Começando pelo parque de estacionamento, passando pela recepção, restaurante, jardim, quartos… o Hotel Villa Batalha tem todos os seus espaços adaptados a pessoas com necessidades especiais. Com uma arquitectura moderna, este hotel possui 93 quartos e suites espaçosos, 8 deles já equipados para receber pessoas com mobilidade reduzida. Os restantes quartos estão preparados para neles poderem ser instaladas barras de apoio amovíveis, o que permite ao visitante escolher o quarto onde quer ficar, que pode facilmente ser adaptado às suas necessidades. Cada vez mais há pessoas com algum tipo de limitação na

mobilidade a procurar hotéis para fazer umas férias. De acordo com a direcção do hotel: “de há uns anos a esta parte sido feito um esforço adicional em termos de promoção e divulgação, pois sabemos que esta zona não é um destino em si, ainda, e sabemos que quem viaja não viaja só para ficar num hotel.
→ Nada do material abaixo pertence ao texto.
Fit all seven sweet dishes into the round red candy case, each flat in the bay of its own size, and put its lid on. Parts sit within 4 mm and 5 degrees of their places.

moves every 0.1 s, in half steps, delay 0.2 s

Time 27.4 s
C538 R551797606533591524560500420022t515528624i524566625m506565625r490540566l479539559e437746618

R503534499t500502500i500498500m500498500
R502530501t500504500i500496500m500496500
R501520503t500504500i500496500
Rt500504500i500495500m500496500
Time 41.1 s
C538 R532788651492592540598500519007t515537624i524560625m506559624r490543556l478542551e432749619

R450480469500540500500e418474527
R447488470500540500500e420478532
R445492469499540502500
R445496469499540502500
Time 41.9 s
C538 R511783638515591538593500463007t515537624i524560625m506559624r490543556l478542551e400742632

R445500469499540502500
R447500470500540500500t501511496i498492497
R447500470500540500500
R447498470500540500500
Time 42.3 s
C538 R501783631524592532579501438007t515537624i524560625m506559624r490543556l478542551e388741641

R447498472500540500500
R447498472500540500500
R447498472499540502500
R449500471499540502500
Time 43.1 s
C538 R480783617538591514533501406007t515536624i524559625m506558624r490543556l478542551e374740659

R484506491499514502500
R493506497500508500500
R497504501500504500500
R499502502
Portanto, temos que conjugar tudo e fazer um esforço no sentido de sensibilizar parceiros para que as pessoas que vêm possam ter também uma componente de actividades para desenvolver”. Para além de portugueses, o hotel já recebeu clientes com mobilidade reduzida da Polónia, do Brasil, do Reino Unido e, mais recentemente, de Israel.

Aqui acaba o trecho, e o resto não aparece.